Every animation in the game, from serves to reactions and various shots are captured with a loving feel for the character at hand. Each player has their own distinctive player animation style as well as characteristics (power and so on) that define them. You often watch the excellent jump-cut in-game replays just to see these wonderful animations replayed.
As if the gorgeous graphics weren't enough and the animation, the AI in the game which has been tuned to three settings is a true landmark for these kinds of titles. At times we felt as though they were a little too human and it's interesting to see them actually make mistakes, fluffing serves and even miscalculating their returns. One shot actually saw Jesper hesitate for a moment before he tried to go for it anyways and the ball landed on the outside of the table, he was gutted and the AI put him into a very aggressive stance for the next shot.
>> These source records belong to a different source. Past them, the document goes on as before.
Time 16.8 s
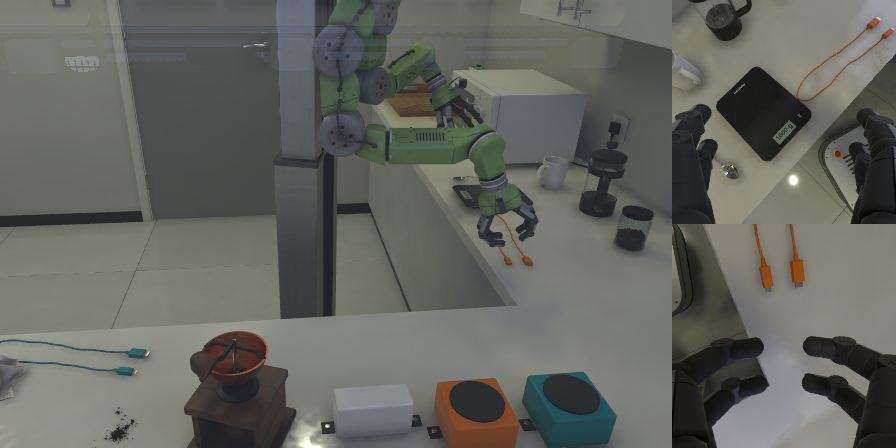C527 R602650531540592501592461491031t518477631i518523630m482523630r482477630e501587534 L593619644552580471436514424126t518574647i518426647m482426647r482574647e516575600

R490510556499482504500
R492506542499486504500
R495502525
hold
It seems as though the opponents actually watch and learn from your playing style, they seem to study your moves and react with a variety of tactics. If they have worked out that you like to favour one side for your returns, be sure to note that they will exploit that weakness and turn it to an advantage even on the lower difficulty levels. When you turn them up to Hard then they use all the tricks of the trade, become increasingly harder to return and save up their Focus to devastating effect.
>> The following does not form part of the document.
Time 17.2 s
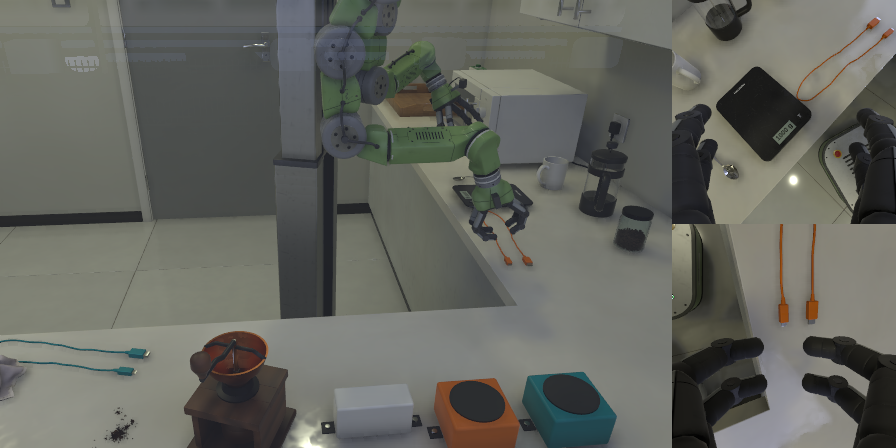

One word here: atmosphere. That's how I would sum up the use of sound in the game, from the various player sounds and growls/grunts/groans and shouts as they dance back and forth delivering rubber-clad smack-downs to the little white ball to the ambience of the stadiums themselves, replete with the whistles and encouragement from the crowd, it's all here and it's all rendered in gloriously done audio.
During one match we were playing against Jesper (poor Jesper) we heard the crowd chanting out our player's name, this really drove us to try and win as they continued to provide support. It's little touches like these that really make the game shine for me and make it rise above the others of its type.
The music is fairly decent and minimal so it has been placed here under sound.
The voice work in the game is well done, it's low key and subtle with the exception being the shouts from the crowd. The commentary is excellent and provides just the right level of detail without sounding stilted or overdone.
Matches are two players only, both off and online. There's no four player doubles because Rockstar have rightly said, it would be insane and tricky to implement. While we can cry and moan about it all we like what we do have is robust and solid game play experience that delivers what it says on the tin.
Over LIVE there's much heckling and trash-talking over the headsets and the game is usually fairly stable, even if some of the animations can go a little awry due to server problems the actual game isn't affected and you can still play a very good match. These are minor niggles and they are sure to be solved as time passes, Rockstar being a company that like to fix their issues as soon as possible.
Offline matches are best described as tense affairs between friends, some of these can turn into rivalries as even the best buddies transform into trash-talking table tennis aficionados at the tap of a button.
Over the net
This game is a solid contender for best sports title ever, it's probably the single most addictive game of its kind on any console and the sheer level of AI sophistication makes you think there's a human behind that player at times. It's great fun offline and even more fun online with a plethora of tactics to master and only a few core buttons to learn. If you like your table tennis in a slickly presented, fun to play and easy to learn package that comes at the right price loaded with crisp graphics and excellent, devious AI then you're mad if you miss out on this game.